From a mass audience perspective, news audiences are not looking for public affairs content as often as some may wish. My own research in online news reading (Tewksbury, 2003) and survey results from the Pew Center for the People and the Press (2004) suggest that long-held skepticism about the American public's tastes may still be justified. In general, there is a larger audience for sports, entertainment, and spectacle in the news than there is for substantive international, national, and political coverage. News preferences are always sensitive to current events, but there are underlying preferences for infotainment that seem to be highly persistent over the long term (Althaus, 2002).
At the same time, research suggests that there are committed audiences of public affairs news, just like there are people devoted to sports, business, health, and the arts. These specialized news consumers currently provide nicely segmented audiences for niche advertisers, and that should ensure the continued availability of news that caters specifically to them. That catering will likely, as Hallin suggests in his essay in this issue, feature increasingly partisan content of the sort we see today online and in cable television.
So, in the aggregate, what do people want from the news? Everything. There are those who want a full range of news options and make their selections on the basis of the menu of the moment. For them, variety in content options is important. There are others who want one, two, three, or ten things, and they consistently want those topics. They are far less sensitive to changes in the external environment. The success of very specialized online Web logs ("blogs") attests to the attractiveness of focused, alternative treatments of familiar news topics.

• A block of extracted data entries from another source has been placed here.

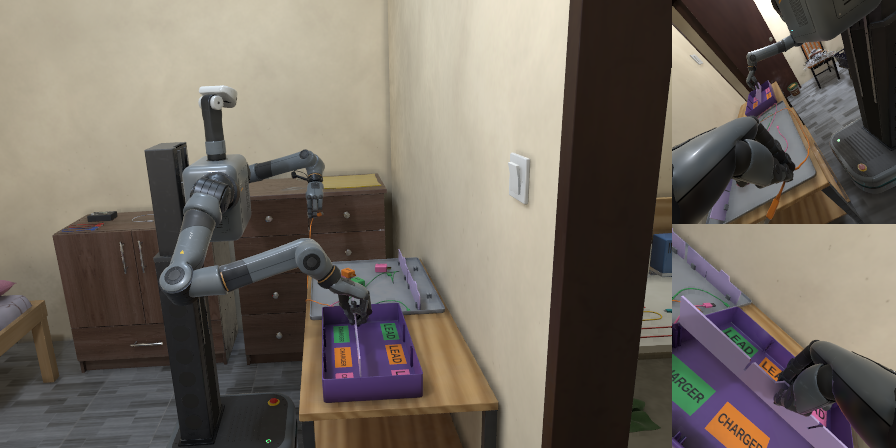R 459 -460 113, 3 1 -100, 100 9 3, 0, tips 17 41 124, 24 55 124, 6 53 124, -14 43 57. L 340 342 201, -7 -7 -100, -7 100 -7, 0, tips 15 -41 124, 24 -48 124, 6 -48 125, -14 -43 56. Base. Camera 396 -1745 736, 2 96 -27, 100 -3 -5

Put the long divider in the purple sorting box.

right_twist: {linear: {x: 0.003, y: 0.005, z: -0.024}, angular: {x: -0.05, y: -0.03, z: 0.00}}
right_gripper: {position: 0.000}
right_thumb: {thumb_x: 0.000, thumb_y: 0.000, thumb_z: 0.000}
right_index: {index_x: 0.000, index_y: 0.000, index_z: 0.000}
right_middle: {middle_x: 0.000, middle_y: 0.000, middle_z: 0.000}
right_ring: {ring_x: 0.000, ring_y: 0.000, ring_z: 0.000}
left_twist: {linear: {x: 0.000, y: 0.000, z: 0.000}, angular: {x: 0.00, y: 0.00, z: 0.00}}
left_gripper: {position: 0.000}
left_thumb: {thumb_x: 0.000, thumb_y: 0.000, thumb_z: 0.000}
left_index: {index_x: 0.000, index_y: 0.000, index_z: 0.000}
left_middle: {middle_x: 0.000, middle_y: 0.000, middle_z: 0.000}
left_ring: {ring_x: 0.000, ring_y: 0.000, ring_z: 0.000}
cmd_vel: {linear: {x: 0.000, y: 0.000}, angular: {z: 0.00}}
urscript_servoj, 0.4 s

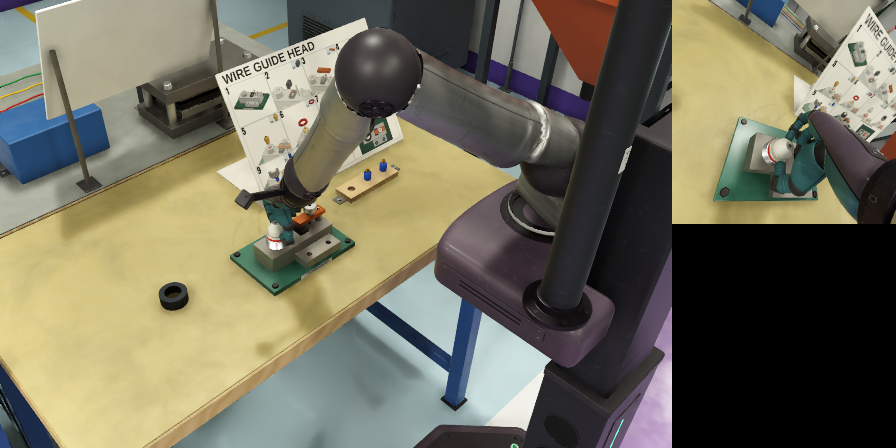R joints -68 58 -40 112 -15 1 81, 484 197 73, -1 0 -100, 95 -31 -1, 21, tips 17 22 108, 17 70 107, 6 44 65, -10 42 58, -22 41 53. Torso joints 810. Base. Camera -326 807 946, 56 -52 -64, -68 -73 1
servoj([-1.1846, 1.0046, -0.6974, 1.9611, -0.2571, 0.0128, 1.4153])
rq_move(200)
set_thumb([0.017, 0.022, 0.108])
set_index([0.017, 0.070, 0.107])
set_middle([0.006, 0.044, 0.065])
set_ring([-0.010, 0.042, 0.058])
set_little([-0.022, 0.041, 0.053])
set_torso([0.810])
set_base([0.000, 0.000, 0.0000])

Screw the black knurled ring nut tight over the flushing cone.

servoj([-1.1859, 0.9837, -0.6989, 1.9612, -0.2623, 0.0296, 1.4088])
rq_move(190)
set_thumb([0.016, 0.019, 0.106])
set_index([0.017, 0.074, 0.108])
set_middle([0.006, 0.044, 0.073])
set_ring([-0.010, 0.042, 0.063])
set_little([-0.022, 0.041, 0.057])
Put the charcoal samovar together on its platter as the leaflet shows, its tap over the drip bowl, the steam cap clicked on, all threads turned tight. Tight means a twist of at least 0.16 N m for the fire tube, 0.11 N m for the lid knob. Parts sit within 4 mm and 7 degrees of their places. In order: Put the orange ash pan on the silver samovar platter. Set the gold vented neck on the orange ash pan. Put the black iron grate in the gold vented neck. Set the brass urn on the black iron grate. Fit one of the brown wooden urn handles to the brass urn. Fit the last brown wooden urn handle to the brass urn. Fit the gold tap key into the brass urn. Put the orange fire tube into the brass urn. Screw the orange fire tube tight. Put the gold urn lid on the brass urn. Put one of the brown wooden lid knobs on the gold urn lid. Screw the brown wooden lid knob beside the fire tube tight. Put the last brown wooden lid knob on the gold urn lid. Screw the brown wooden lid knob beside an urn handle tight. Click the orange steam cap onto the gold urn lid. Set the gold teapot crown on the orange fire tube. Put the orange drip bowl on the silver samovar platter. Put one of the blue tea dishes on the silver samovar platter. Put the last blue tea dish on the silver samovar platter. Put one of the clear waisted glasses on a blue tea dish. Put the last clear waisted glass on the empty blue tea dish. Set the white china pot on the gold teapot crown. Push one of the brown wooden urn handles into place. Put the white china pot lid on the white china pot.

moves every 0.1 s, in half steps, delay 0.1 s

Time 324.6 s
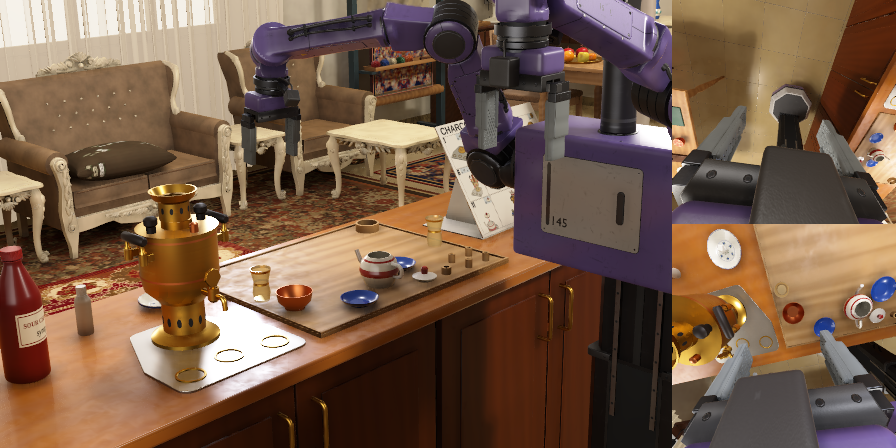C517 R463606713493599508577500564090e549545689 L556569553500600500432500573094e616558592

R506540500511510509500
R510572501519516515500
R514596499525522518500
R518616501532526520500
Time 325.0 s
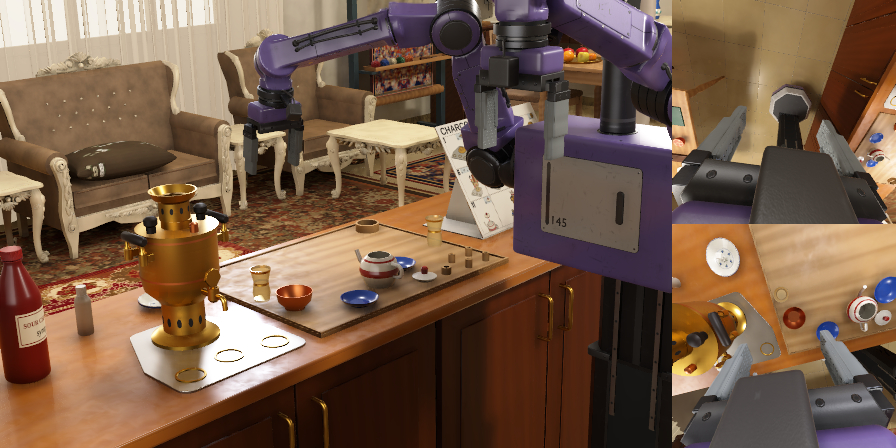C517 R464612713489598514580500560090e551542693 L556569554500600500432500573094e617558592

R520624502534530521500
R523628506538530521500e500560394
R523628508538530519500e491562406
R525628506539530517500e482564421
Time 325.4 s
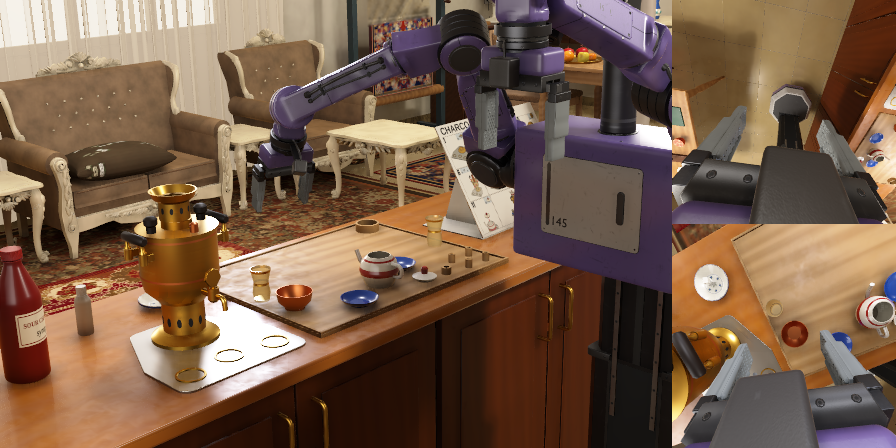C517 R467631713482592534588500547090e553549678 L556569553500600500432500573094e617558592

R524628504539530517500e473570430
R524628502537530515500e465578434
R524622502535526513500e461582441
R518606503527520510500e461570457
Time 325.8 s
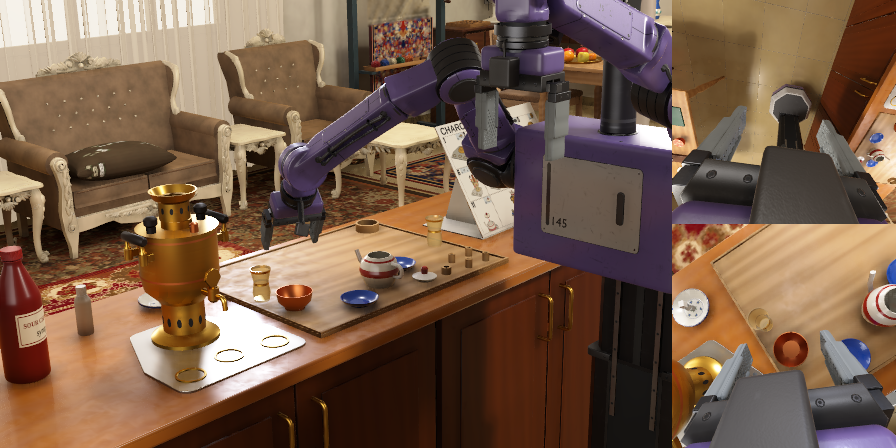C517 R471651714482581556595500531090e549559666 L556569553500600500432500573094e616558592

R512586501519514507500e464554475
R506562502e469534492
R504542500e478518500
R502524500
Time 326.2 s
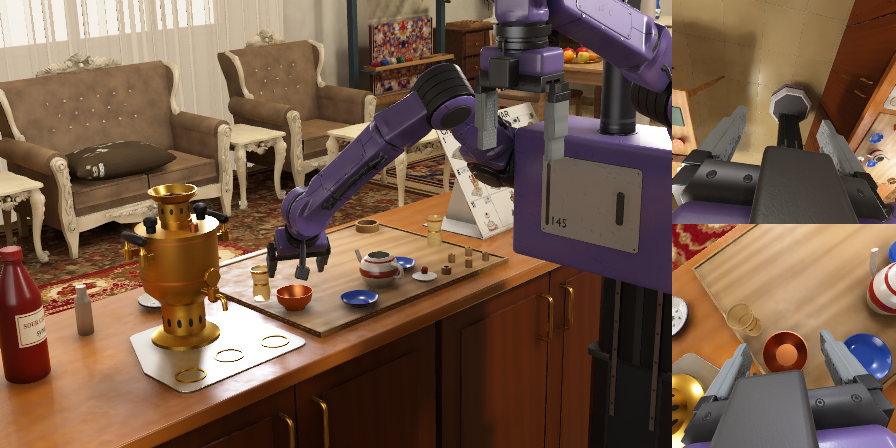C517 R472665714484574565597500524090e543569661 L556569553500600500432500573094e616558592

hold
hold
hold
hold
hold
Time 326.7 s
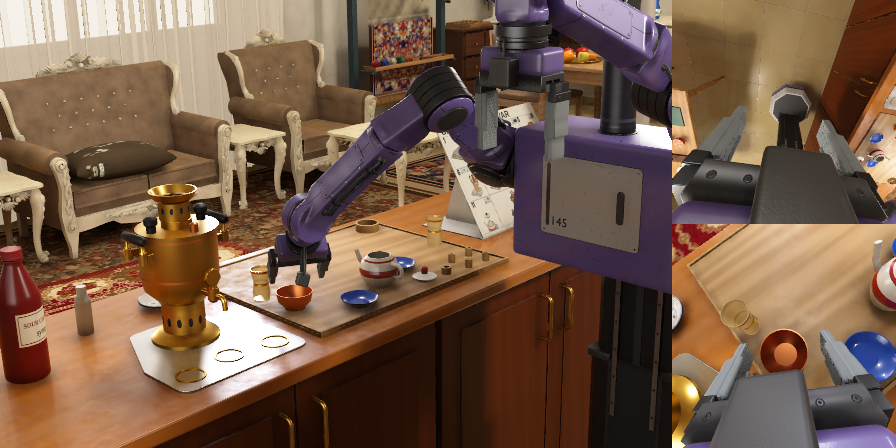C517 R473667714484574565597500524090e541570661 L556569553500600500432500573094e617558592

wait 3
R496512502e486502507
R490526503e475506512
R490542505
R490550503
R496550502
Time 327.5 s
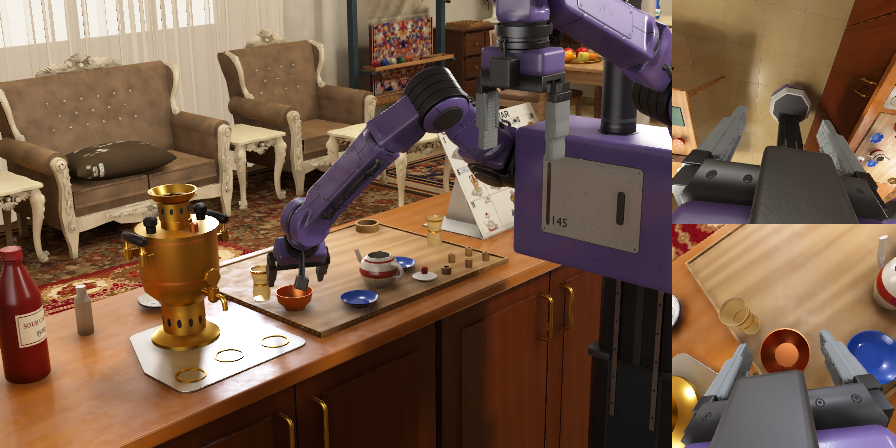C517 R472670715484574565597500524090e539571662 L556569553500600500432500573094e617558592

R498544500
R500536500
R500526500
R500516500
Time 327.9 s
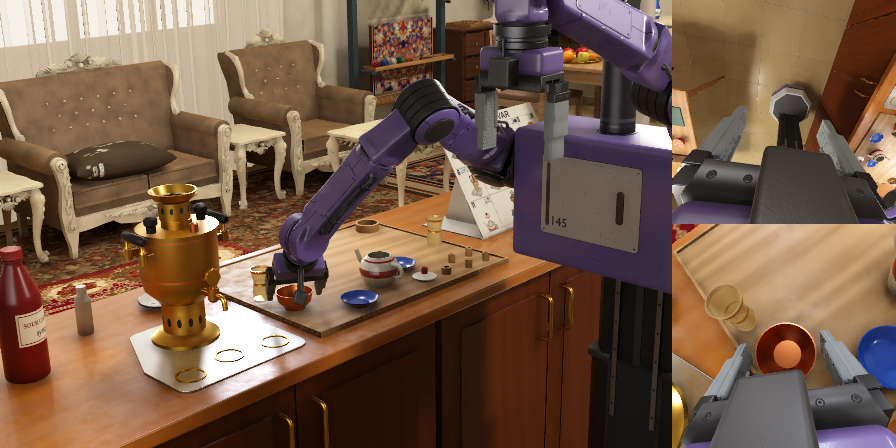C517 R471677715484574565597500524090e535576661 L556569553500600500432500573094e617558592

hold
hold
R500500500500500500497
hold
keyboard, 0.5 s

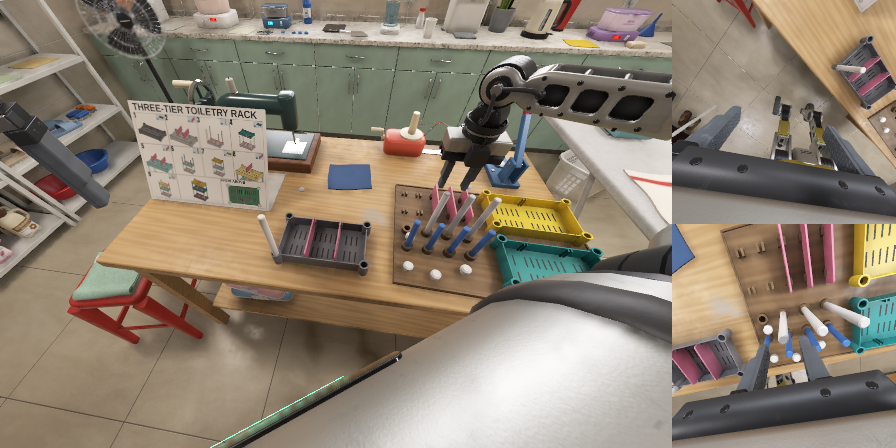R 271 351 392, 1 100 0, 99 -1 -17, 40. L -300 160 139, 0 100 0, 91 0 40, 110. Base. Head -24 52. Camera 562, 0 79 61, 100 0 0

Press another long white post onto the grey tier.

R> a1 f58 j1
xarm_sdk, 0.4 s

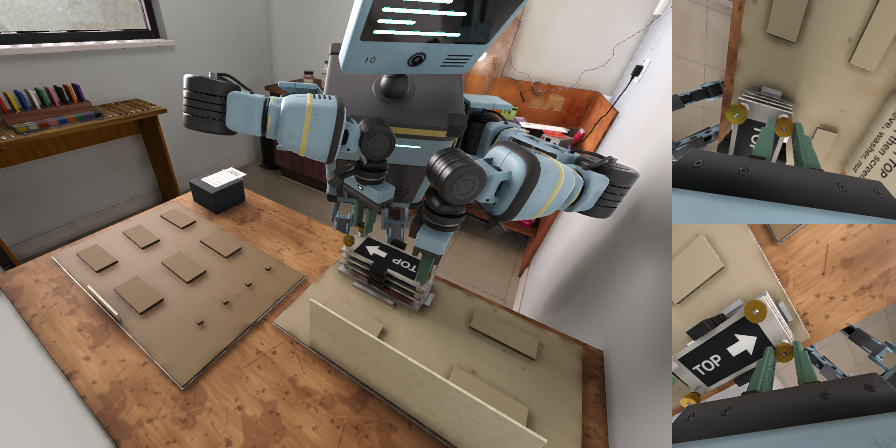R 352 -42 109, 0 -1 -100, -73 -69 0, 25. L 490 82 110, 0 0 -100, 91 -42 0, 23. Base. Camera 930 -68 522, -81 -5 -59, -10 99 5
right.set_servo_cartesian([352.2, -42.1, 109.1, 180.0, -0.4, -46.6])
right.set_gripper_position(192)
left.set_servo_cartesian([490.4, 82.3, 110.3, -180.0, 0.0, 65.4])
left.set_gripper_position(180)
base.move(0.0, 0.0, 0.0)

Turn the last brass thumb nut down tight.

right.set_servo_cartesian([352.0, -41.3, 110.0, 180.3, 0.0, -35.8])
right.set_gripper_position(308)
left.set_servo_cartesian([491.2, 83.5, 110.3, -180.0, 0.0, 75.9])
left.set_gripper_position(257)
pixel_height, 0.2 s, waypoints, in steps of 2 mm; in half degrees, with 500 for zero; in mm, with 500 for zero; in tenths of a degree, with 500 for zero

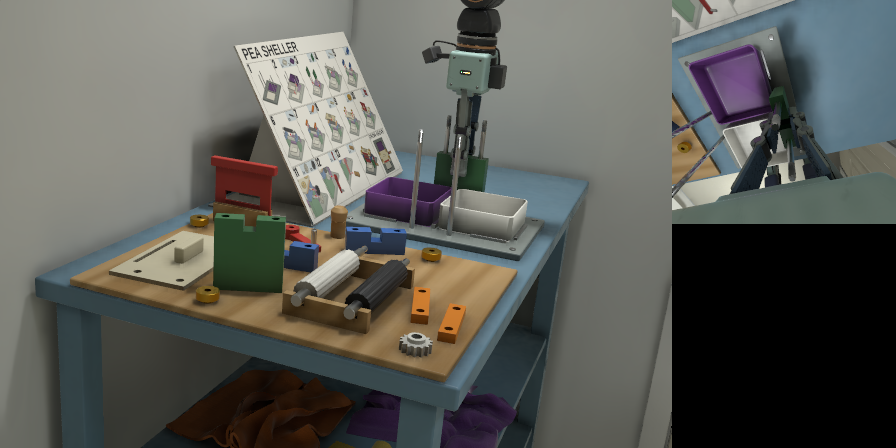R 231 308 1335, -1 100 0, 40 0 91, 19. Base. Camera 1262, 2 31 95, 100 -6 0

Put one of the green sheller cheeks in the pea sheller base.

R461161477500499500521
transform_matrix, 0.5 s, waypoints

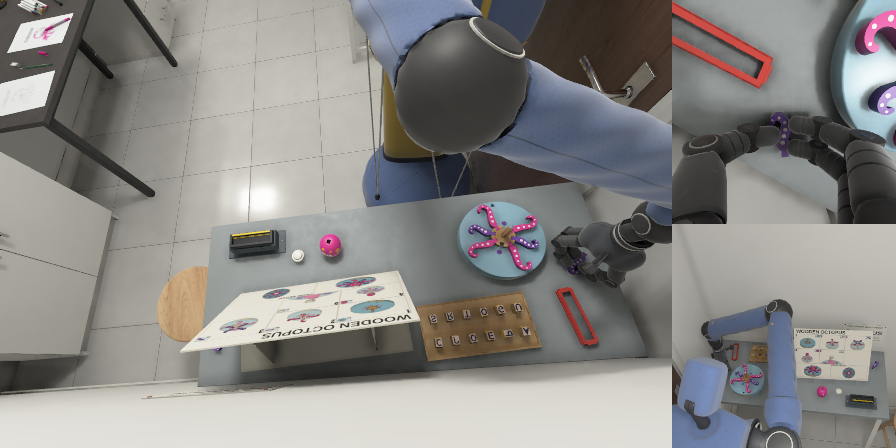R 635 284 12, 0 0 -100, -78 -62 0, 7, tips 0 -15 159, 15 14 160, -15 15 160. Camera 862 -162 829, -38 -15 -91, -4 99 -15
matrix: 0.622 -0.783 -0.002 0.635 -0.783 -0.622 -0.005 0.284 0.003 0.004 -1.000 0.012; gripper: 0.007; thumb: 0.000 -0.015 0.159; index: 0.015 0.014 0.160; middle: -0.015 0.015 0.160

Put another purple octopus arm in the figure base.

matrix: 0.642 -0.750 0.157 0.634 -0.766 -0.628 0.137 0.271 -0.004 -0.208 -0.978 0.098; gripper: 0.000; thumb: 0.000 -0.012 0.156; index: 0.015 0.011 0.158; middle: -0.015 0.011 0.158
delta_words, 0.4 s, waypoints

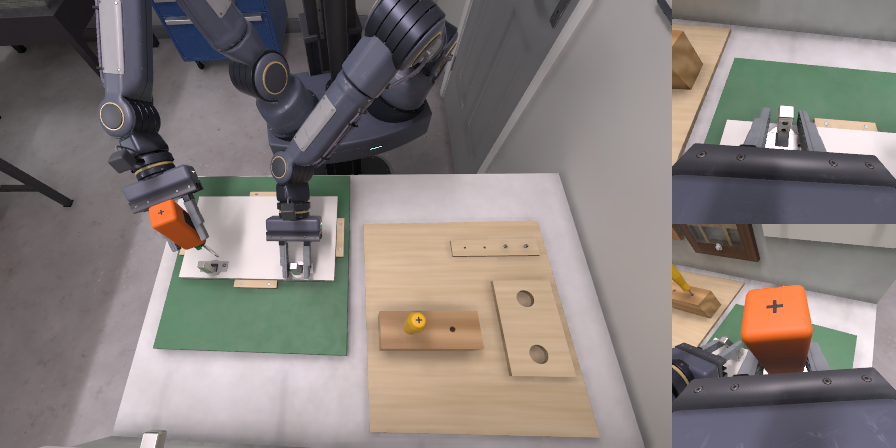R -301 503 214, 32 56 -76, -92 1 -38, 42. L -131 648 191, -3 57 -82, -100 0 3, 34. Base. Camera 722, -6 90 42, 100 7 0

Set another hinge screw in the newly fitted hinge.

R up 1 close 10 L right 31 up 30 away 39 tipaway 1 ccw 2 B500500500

I occasionally have this annoying feeling that our research with online news audiences and their desires is "discovering" what good journalists, editors, and producers have known all along. There is an audience for pretty much every type of news. Deciding what will be presented in the news hinges, in part, on how badly people want particular content and how much it is worth to them. To be sure, there are many pressures, normative and otherwise, acting on the press (Bennett, 1996; Hallin, in this issue). But, from a purely market-driven perspective, it is clear that both generalization and segmentation of content pay.
That is the future of the news, to my mind: There will likely be coexistence, probably very peaceful and synergistic, of both mass and segmented news delivery. This will happen within a technological infrastructure that allows people to be as passive or active in their selection of content as they want. What they choose will be the topics of today, but more of everything. There will be more entertaining, informative, and opinion-filled news. This diversity of content will meet with approval by some members of the audience. For the others, there will always be ways to filter, limit, and control. The questions that remain are who will be in control and whether the audience will care who it is.
David Tewksbury is an Associate Professor in the Department of Speech Communication, University of Illinois, Champaign-Urbana.
REFERENCES
Althaus, S. L. (2002). American news consumption during times of national crisis. PS: Political Science & Politics, 35 , 517-521.
Bennett W. L. (1996). An introduction to journalism norms and representations of politics. Political Communication, 13(4), 373-384, 1996 Oct-Dec.
Pew Center for the People and the Press (2004). Public Attentiveness To News Stories: 1986 - 2004 . Accessed on December 14, 2005 from http://people-press.org/nii/.
Tewksbury, D. (2003). What do Americans really want to know? Tracking the behavior of news readers on the Internet. Journal of Communication, 53 , 694-710.